The load balancer can be deployed in 4 fundamental ways: Layer 4 DR mode, Layer 4 NAT mode, Layer 4 SNAT mode, and Layer 7 Reverse Proxy (Layer 7 SNAT mode).
When load balancing Ceph Object Gateways, using Layer 4 DR mode or Layer 7 Reverse Proxy is recommended.
It is also possible to use Layer 4 TUN mode or Layer 4 NAT mode in specific circumstances, however these load balancing methods come with many caveats and should only be considered if both Layer 4 DR mode and Layer 7 Reverse Proxy have been discounted.
Virtual service (VIP) requirements
To provide load balancing and HA for Ceph Object Gateways, one VIP is required:
- Ceph RGW
Optionally, an additional VIP can be used to make the Ceph Dashboard highly available from a single IP address, if the optional dashboard module is in use:
- Ceph Dashboard
Load balancing deployment concept

Note
The load balancer can be deployed as a single unit, although we recommend a clustered pair for resilience and high availability.
About Layer 4 DR load balancing
One-arm direct routing (DR) mode is a very high performance solution that requires little change to your existing infrastructure:

DR mode works by changing the destination MAC address of the incoming packet to match the selected Real Server on the fly which is very fast.
When the packet reaches the Real Server it expects the Real Server to own the Virtual Services IP address (VIP).
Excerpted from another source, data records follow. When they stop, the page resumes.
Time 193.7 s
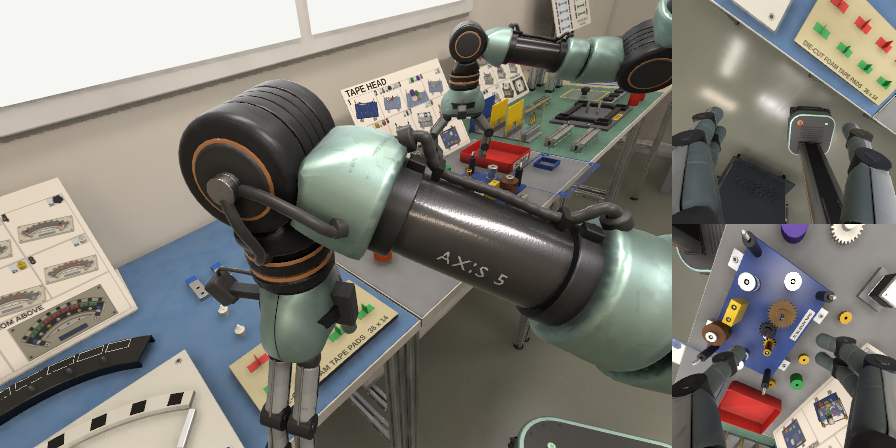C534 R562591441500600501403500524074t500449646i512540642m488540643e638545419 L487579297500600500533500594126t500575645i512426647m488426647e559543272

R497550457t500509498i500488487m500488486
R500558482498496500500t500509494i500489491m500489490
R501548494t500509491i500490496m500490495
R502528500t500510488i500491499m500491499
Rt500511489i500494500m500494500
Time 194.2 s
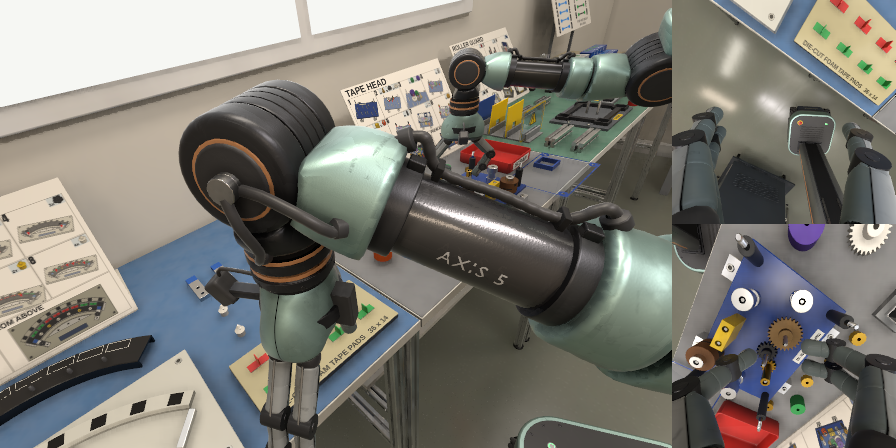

This means that you need to ensure that the Real Server (and the load balanced application) respond to both the Real Server’s own IP address and the VIP.
The Real Servers should not respond to ARP requests for the VIP. Only the load balancer should do this. Configuring the Real Servers in this way is referred to as Solving the ARP problem.
On average, DR mode is 8 times quicker than NAT for HTTP, 50 times quicker for Terminal Services and much, much faster for streaming media or FTP.
The load balancer must have an Interface in the same subnet as the Real Servers to ensure Layer 2 connectivity required for DR mode to work.
The VIP can be brought up on the same subnet as the Real Servers, or on a different subnet provided that the load balancer has an interface in that subnet.
Port translation is not possible with DR mode, e.g. VIP:80 → RIP:8080 is not supported. DR mode is transparent, i.e. the Real Server will see the source IP address of the client.
About Layer 7 Reverse Proxy load balancing
Layer 7 Reverse Proxy uses a proxy (HAProxy) at the application layer. Inbound requests are terminated on the load balancer and HAProxy generates a new corresponding request to the chosen Real Server. As a result, Layer 7 is typically not as fast as the Layer 4 methods. Layer 7 is typically chosen when either enhanced options such as SSL termination, cookie based persistence, URL rewriting, header insertion/deletion etc. are required, or when the network topology prohibits the use of the Layer 4 methods.
The image below shows an example Layer 7 Reverse Proxy network diagram:

Because Layer 7 Reverse Proxy is a full proxy, Real Servers in the cluster can be on any accessible network including across the Internet or WAN.
Layer 7 Reverse Proxy is not transparent by default, i.e. the Real Servers will not see the source IP address of the client, they will see the load balancer’s own IP address by default, or any other local appliance IP address if preferred (e.g. the VIP address).
This can be configured per Layer 7 VIP. If required, the load balancer can be configured to provide the actual client IP address to the Real Servers in 2 ways. Either by inserting a header that contains the client’s source IP address, or by modifying the Source Address field of the IP packets and replacing the IP address of the load balancer with the IP address of the client. For more information on these methods, please refer to Transparency at Layer 7 in the Enterprise Admin Manual.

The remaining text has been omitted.